My mom and my step-dad were friends since a young age. They started dating in highschool,but had to break up due to one of them moving away. My mom finally found him on FaceBook way back in 2009 ish. When they found out that they lived close to each other,they decided to date again. At that point,both my mom and my step-dad were near 40. So both of them have changed drastically between high and the present time. After a couple months,my step dad finally proposed to my mother and they got married in the winter.

When they were dating...I never knew what his home life was like. Didn't know if he lived alone or with somebody,if he was messy,if he cooked well,and was completely independent. But when he moved in,I figured out quickly on what he was like. I'll just give you a description.

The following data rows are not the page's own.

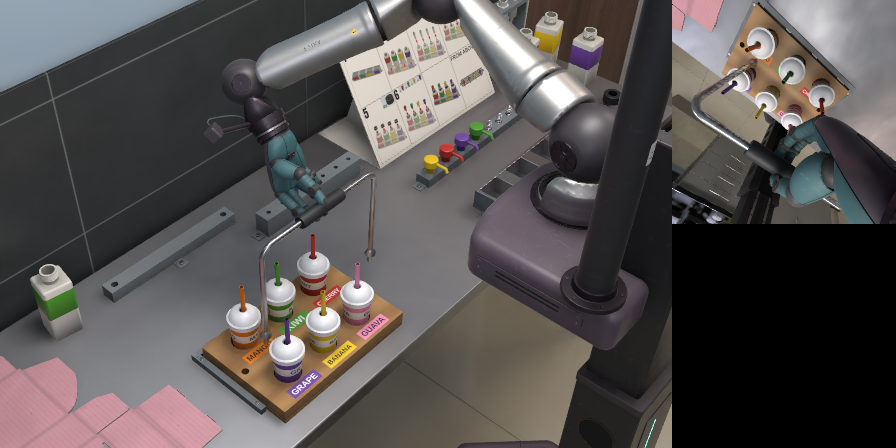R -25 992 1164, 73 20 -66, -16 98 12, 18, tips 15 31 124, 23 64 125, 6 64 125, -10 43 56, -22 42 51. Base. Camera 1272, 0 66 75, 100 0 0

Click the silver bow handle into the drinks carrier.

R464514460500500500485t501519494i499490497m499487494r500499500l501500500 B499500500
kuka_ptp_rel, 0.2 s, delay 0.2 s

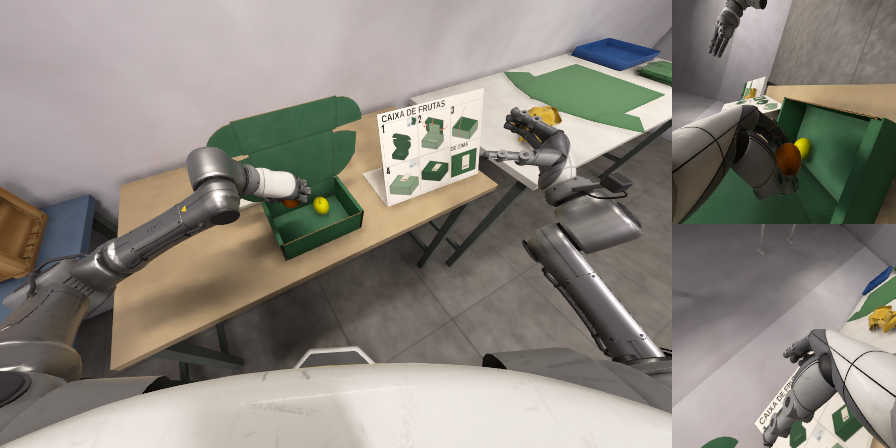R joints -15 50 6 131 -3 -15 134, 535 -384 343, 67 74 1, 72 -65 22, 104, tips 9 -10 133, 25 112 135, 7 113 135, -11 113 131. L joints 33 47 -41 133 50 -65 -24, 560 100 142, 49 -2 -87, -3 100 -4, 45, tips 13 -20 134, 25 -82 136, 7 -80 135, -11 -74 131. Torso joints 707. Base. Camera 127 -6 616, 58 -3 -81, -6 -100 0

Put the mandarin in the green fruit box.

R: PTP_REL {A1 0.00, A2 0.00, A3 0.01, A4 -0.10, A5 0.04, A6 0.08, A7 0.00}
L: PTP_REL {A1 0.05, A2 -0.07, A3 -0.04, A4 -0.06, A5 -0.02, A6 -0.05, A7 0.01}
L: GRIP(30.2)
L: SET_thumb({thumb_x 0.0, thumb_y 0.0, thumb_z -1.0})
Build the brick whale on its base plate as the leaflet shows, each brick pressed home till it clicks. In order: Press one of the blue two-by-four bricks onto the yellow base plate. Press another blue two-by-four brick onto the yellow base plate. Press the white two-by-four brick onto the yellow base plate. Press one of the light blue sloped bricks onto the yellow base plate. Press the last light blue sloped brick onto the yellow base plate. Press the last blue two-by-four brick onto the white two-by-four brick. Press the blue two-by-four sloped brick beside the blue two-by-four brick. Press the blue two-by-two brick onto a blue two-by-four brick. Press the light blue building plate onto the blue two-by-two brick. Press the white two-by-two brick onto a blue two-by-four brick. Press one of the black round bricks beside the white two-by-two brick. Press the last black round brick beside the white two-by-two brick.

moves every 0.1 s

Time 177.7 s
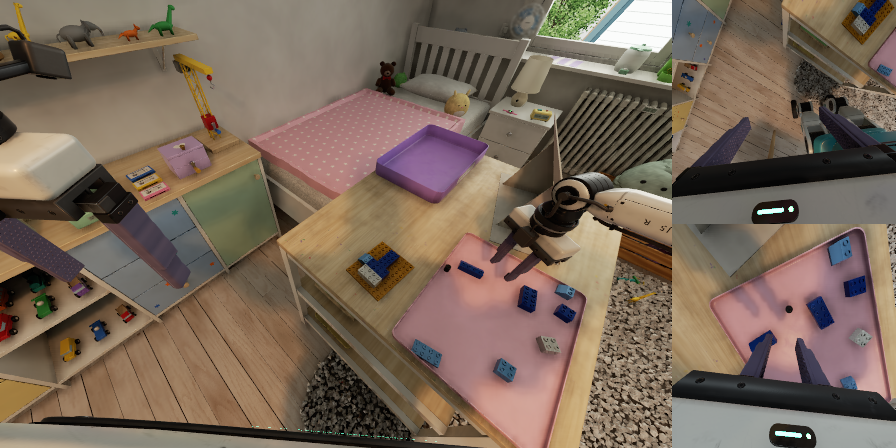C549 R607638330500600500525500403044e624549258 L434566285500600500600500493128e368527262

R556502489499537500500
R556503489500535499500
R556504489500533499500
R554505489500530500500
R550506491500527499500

Continued to live with his parents until my they got married.

His mom did mostly,if not all,the work in the houuse.

He works at a fast food chain.

He can sit on his but all day and play on his PC (like skyrim or World of Warcraft. That weird crap).

He can sleep snores all day.

He doesn't clean up after himself

He hates doung house work. My mom has to remind him constantly that he needs to do something.

Hates doing any type if yard work.

He eats all the time or complains that he's hungry.

His car is a mess. Like really bad. Sometimes he would have to clean out hus truck before anyone else can get in.

His car has piles of fast food wrappers,cups,change,outfits from work,change,and sometimes even food in his car.

When he was living with his mom and we decided to meet his parents. I saw his room. And clothes were literally pilled up to his raised up mattress. And guess who cleaned up the mess when he moved out? His mother!

And when he does clean,it's poorly done.

It takes him forever to even get up and do anything.

My brother use to work for him. He said he even sleeps on the job! He's the manager of the store.

And he does even go to church. Or when he does,he's usually angry about going.

Now there's probably more that I'm missing,but I just picked the things I see the most in him. He's also overweight (doesn't work out). The thing is,my mom is the opposite of him. She hates it when things get messy and hates laziness. She'll go completely beserk if the house is a wreck. Yet she married a man who's a blob. And she makes excuses about him not doing anything. And I'm just like "Keep telling yourself that mom".

And when I try telling my mom,she gets all defensive and tells me or my brother that we are wrong and not thinking right. I'm sick of living with him! 5 almost 6 years have been too much and long. He doesn't even go to church. My mom pretty much married the opposite of herself. I get that opposites attrack,but golly....it doesn't have to be with relationships. As much as I hate saying this,I wish they got divorced. But it won't happen anytime soon. Money is tight in my family. I just wish he was out of my life. Me and my brother dislike him very much. I just wish he went....poof.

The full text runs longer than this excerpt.